На следующий день после полудня я сидел в одних трусах перед телевизором и прихлебывал из глиняной пивной кружки горячий чай. Голова у меня была вялая, думать не хотелось совершенно и все время клонило в сон – спать я лег только в третьем часу ночи.
По телевизору показывали какую—то испаноязычную дребедень. Я переключил каналы, в надежде найти что—нибудь приемлемое, но эфир был до отказа забит телевизионными играми, американскими мультфильмами и рекламой. Так что не осталось ничего другого, как вникать в полную страсти жизнь латиноамериканских героев. Актеры были как на подбор: ясноглазые и светловолосые. На мой взгляд от своих латинских сородичей они унаследовали только язык да способность создавать проблемы на пустом месте.
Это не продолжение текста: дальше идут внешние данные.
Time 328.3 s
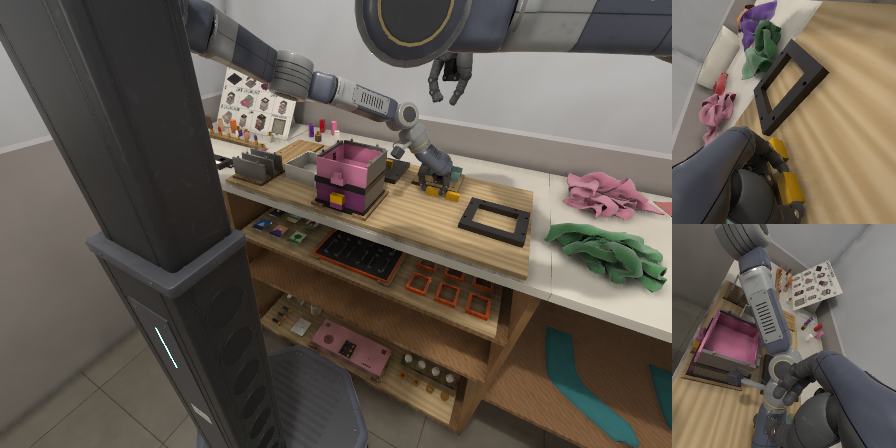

Глядя на них, я ни к селу, ни к городу, вспомнил знаменитые виды античных музеев под открытым небом. Подумал, что в Вечном Городе было все—таки тесновато, а в банях, верно, и вовсе не протолкнуться. Пятьдесят тысяч зрителей Колизея, легионы цезарей. Рай на костях – мечта нацистов всех рас и цветов кожи.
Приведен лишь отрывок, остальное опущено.